- In October, data showed the Chinese economy had regained the ground it lost from the pandemic-driven lockdowns.
- In November, China’s exports had their biggest monthly increase since early 2018.
- Earlier this month, the Chinese stock market hit its highest level in 13 years.
- And on Monday, better-than-expected economic growth data showed China is now growing faster than it was before coronavirus arrived.
✍️ Connecting The Dots
China was the first nation to be struck down with coronavirus, but it was also the first to nip it in the bud. That’s why, by October, the country’s economy had regained all the ground it had lost when its lockdown brought the country to a standstill. It’s also why – according to better-than-expected data earlier this week – it was the only major economy to grow last year. In fact, it’s now also officially growing faster than it was before the pandemic.

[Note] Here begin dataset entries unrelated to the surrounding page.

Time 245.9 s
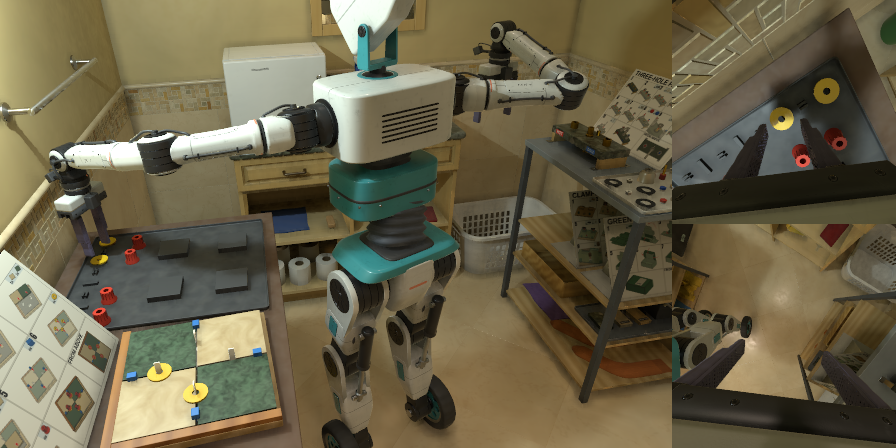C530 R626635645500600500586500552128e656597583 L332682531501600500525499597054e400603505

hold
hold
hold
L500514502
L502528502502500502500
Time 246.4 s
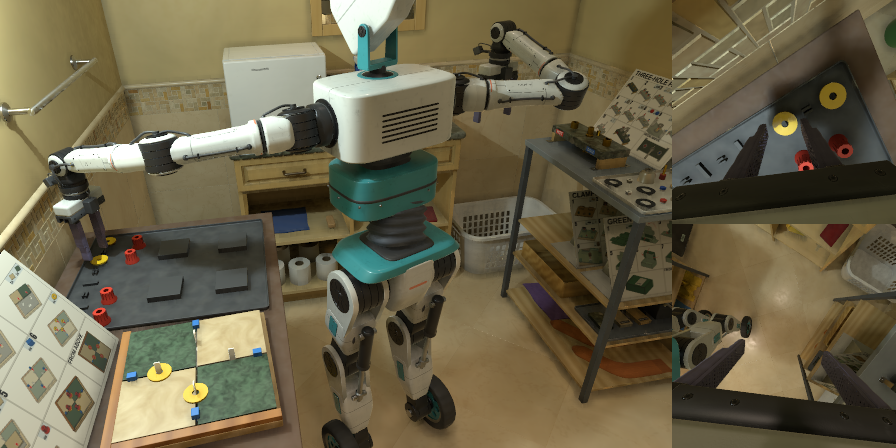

That economic boom has predominantly been fueled by global pandemic-driven demand for its medical supplies and work-from-home tech. And therein lies another reason the Chinese economy is powering ahead of the West. See, China’s industrial sector – which manufactures those in-demand goods – makes up around 40% of its economy, compared to America and the European Union’s 20%. Their economies, meanwhile, depend more heavily on the services sector, which includes the restaurants and retailers that have been hit particularly hard by the pandemic.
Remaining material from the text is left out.